アジアと欧米の食文化の違いは、食品の消化・吸収にも影響を与えます。
例えば日本では大豆が長い歴史の中で受け入れられてきた一方、欧米では新しい食品として適応が進んでいない可能性があります。
乳製品の消化でも同様の差が見られ、多くの日本人は乳糖不耐症のため、牛乳を飲むと消化不良を起こしますが、欧米人にとって乳製品は一般的な栄養源であるため、問題なく消化できる人が多いですよね。(しかし大量摂取はやはり骨粗鬆症になるリスクがあるため、アメリカでは一日200mlまでに抑えるように注意喚起されています。)

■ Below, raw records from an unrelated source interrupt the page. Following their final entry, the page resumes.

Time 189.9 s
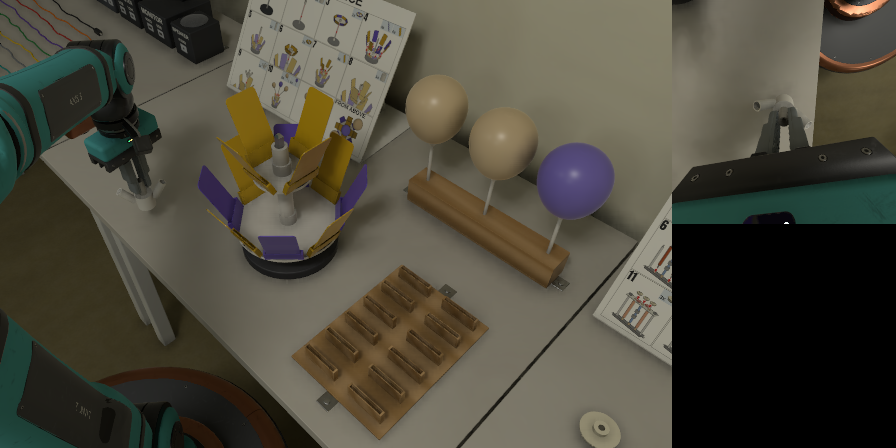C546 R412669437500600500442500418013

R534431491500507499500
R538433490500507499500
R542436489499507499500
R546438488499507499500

また海藻や海苔も、日本人で消化できない人はいないのに、祖先が酪農家だった欧米人の体では消化できない人が多いといいますもんね。
このように、民族性に基づく食の受容性の違いは、健康食としての大豆の評価に影響を与えていると思われます。
バランスの取れた食生活の重要性
どのような食品でも、適量を超えた過度な摂取は健康に悪影響を与える可能性があります。
単一の食材に対して、あれはダメ、これはダメという方がいますが、大豆に限らず、すべての植物には何らかの生物毒が含まれています。
例えば、ホウレンソウやブロッコリーにはシュウ酸が含まれ、過剰摂取すると腎臓結石の原因となることがありますが、適切な量を適切な調理法により摂るのであれば、大変栄養価の高い食材です。
したがって、健康を維持するためには、体にいいからと特定の食品に過度に依存するのではなく、さまざまな食品をバランスよく摂取することが大切です。
まとめ:大豆を通じた健康的な食生活の提案
日本の伝統的な和食は、このバランスの良さが特徴です。
日本人なら、やはり和食の基本「まごわやさしい」を実践することで、栄養バランスが整い、健康的な生活を維持できます。特に大豆は、健康に寄与する多くの利点を持ち、日本人の長寿の秘訣でもあります。
食品の一つ一つに良い悪いの白黒で判断するのではなく、どんな食材でも取り過ぎれば毒になるということを知って、全体のバランスを重視した食事を心がけましょう。
欧米のソイフリー潮流に影響されず、自分たちの文化に根ざした健康的な食生活を続けていくことが、持続可能な未来への一歩につながります。